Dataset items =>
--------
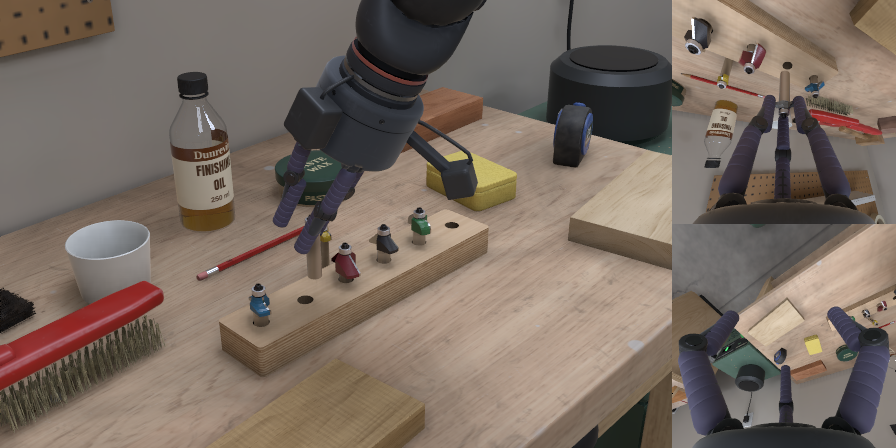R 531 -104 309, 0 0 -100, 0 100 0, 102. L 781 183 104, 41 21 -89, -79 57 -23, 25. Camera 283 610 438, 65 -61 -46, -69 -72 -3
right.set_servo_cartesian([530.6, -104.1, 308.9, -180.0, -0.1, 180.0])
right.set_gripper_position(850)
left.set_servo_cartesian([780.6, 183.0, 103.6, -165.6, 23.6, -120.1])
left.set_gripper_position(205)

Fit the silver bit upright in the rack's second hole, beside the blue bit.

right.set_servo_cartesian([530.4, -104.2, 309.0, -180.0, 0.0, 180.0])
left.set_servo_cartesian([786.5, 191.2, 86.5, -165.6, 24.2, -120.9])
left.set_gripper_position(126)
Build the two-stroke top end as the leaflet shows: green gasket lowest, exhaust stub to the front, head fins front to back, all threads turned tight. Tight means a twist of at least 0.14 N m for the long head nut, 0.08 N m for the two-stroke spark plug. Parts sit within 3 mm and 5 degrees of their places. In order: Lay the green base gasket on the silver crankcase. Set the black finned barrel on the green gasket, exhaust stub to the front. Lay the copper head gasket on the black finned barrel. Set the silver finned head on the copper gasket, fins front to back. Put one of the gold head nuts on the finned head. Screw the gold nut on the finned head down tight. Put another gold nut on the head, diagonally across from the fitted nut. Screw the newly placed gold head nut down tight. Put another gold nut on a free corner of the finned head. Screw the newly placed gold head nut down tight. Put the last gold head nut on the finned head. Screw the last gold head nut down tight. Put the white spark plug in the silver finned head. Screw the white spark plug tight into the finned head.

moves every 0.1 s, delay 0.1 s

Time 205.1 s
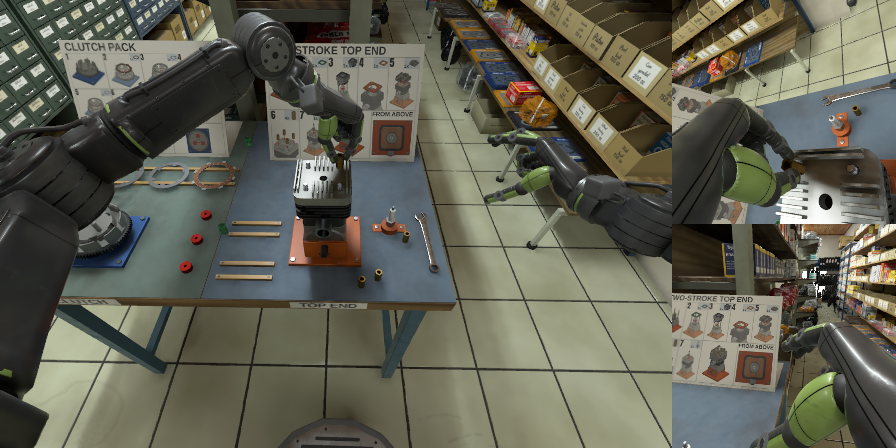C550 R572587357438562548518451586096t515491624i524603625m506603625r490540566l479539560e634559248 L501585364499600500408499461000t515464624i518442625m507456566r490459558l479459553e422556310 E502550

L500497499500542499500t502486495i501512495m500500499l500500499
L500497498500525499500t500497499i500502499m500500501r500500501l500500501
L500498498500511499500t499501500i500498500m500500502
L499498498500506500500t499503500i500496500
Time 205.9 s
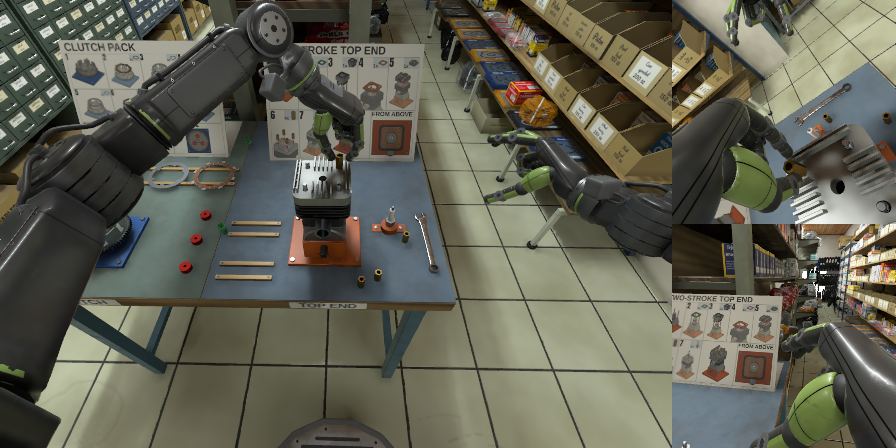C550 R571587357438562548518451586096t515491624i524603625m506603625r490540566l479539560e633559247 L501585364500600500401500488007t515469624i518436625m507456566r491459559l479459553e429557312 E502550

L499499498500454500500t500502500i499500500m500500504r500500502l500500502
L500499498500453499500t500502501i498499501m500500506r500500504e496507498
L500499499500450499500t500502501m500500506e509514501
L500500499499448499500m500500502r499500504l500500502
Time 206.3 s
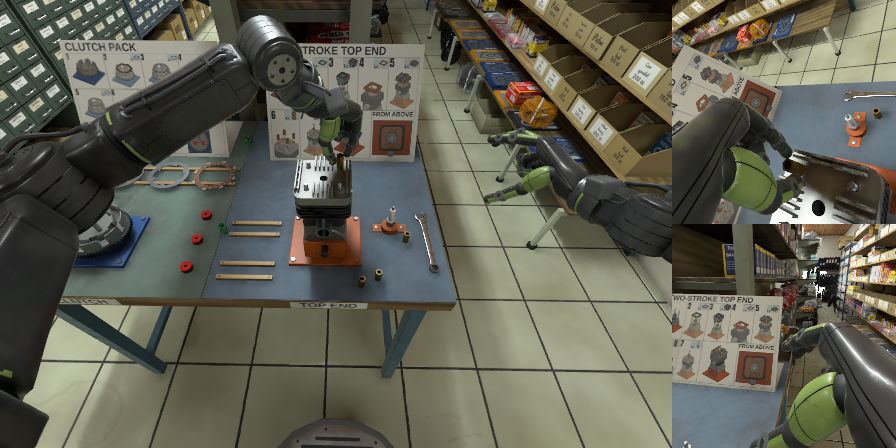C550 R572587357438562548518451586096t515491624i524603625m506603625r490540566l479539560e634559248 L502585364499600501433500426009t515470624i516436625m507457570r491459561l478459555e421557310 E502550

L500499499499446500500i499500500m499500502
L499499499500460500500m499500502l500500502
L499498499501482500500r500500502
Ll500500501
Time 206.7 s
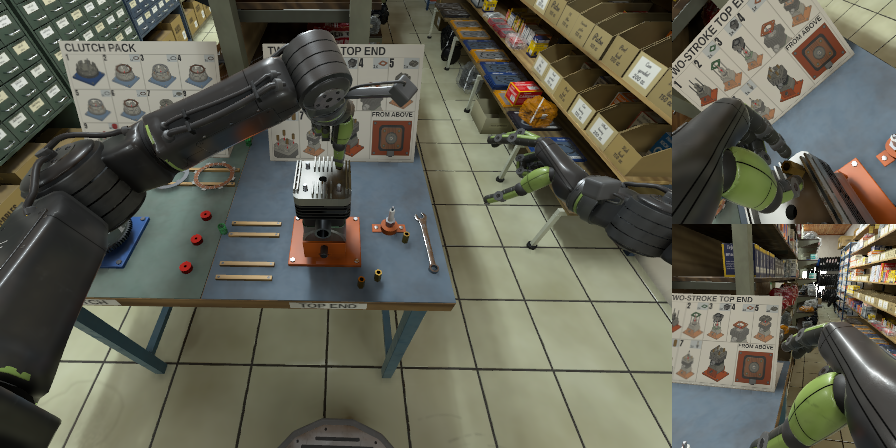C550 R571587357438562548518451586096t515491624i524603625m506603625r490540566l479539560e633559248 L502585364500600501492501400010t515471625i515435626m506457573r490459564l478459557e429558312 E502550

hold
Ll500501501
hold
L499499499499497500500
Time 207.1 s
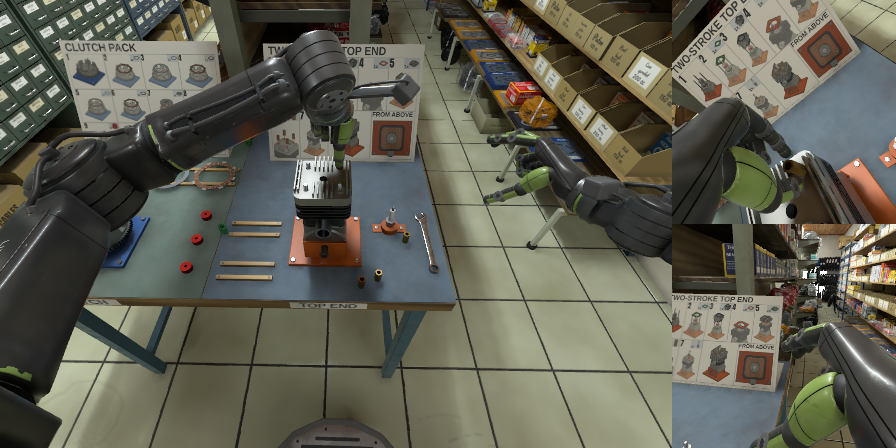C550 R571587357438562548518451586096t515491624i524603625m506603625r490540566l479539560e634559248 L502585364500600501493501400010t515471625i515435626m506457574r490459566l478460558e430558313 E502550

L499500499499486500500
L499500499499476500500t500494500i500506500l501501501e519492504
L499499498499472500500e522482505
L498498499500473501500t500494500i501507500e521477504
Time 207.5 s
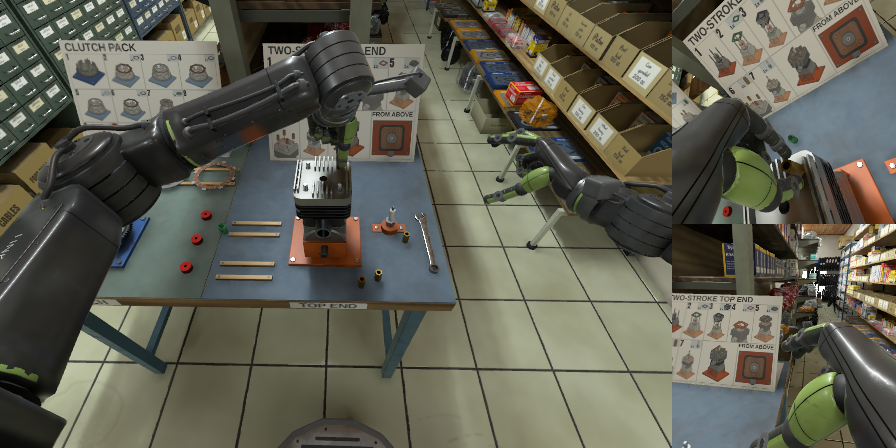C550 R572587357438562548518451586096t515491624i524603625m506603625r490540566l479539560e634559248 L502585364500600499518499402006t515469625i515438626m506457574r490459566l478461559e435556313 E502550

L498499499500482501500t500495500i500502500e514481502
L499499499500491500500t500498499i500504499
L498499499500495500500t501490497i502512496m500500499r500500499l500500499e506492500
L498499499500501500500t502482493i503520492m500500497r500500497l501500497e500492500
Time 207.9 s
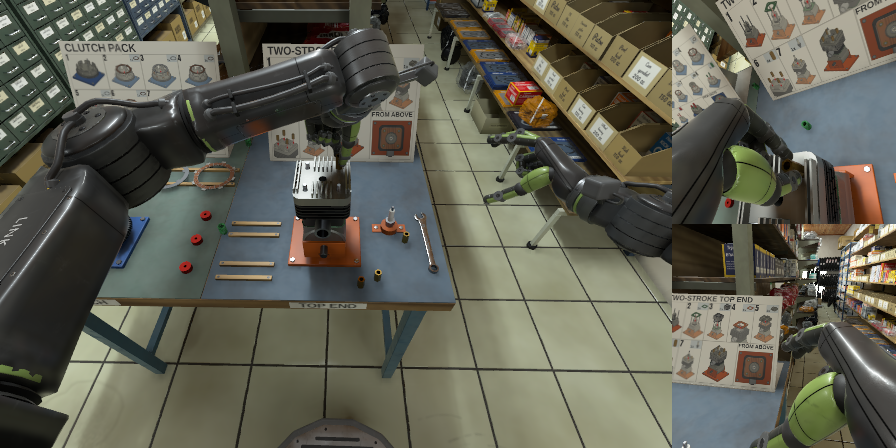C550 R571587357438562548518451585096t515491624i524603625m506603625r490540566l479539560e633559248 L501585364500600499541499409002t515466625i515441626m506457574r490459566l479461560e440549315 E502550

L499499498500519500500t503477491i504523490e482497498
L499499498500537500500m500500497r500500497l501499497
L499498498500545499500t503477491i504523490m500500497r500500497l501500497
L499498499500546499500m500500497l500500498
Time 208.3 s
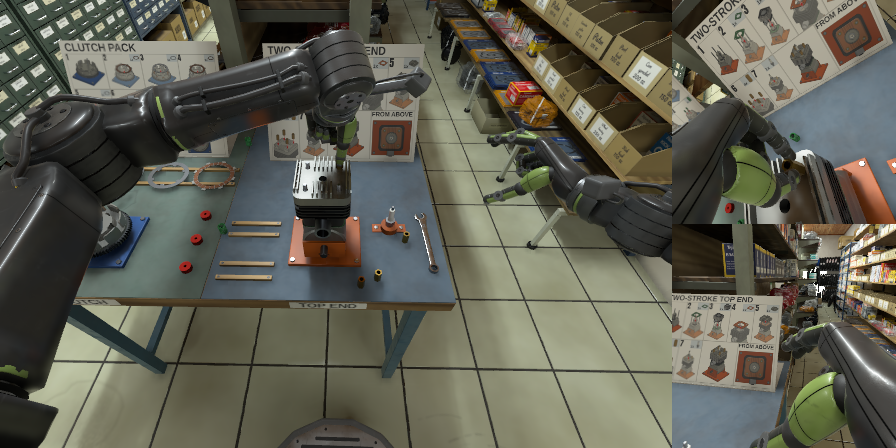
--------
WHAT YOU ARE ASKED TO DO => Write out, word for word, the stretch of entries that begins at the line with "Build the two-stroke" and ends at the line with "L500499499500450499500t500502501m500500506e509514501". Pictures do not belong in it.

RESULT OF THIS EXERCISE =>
Build the two-stroke top end as the leaflet shows: green gasket lowest, exhaust stub to the front, head fins front to back, all threads turned tight. Tight means a twist of at least 0.14 N m for the long head nut, 0.08 N m for the two-stroke spark plug. Parts sit within 3 mm and 5 degrees of their places. In order: Lay the green base gasket on the silver crankcase. Set the black finned barrel on the green gasket, exhaust stub to the front. Lay the copper head gasket on the black finned barrel. Set the silver finned head on the copper gasket, fins front to back. Put one of the gold head nuts on the finned head. Screw the gold nut on the finned head down tight. Put another gold nut on the head, diagonally across from the fitted nut. Screw the newly placed gold head nut down tight. Put another gold nut on a free corner of the finned head. Screw the newly placed gold head nut down tight. Put the last gold head nut on the finned head. Screw the last gold head nut down tight. Put the white spark plug in the silver finned head. Screw the white spark plug tight into the finned head.

moves every 0.1 s, delay 0.1 s

Time 205.1 s
C550 R572587357438562548518451586096t515491624i524603625m506603625r490540566l479539560e634559248 L501585364499600500408499461000t515464624i518442625m507456566r490459558l479459553e422556310 E502550

L500497499500542499500t502486495i501512495m500500499l500500499
L500497498500525499500t500497499i500502499m500500501r500500501l500500501
L500498498500511499500t499501500i500498500m500500502
L499498498500506500500t499503500i500496500
Time 205.9 s
C550 R571587357438562548518451586096t515491624i524603625m506603625r490540566l479539560e633559247 L501585364500600500401500488007t515469624i518436625m507456566r491459559l479459553e429557312 E502550

L499499498500454500500t500502500i499500500m500500504r500500502l500500502
L500499498500453499500t500502501i498499501m500500506r500500504e496507498
L500499499500450499500t500502501m500500506e509514501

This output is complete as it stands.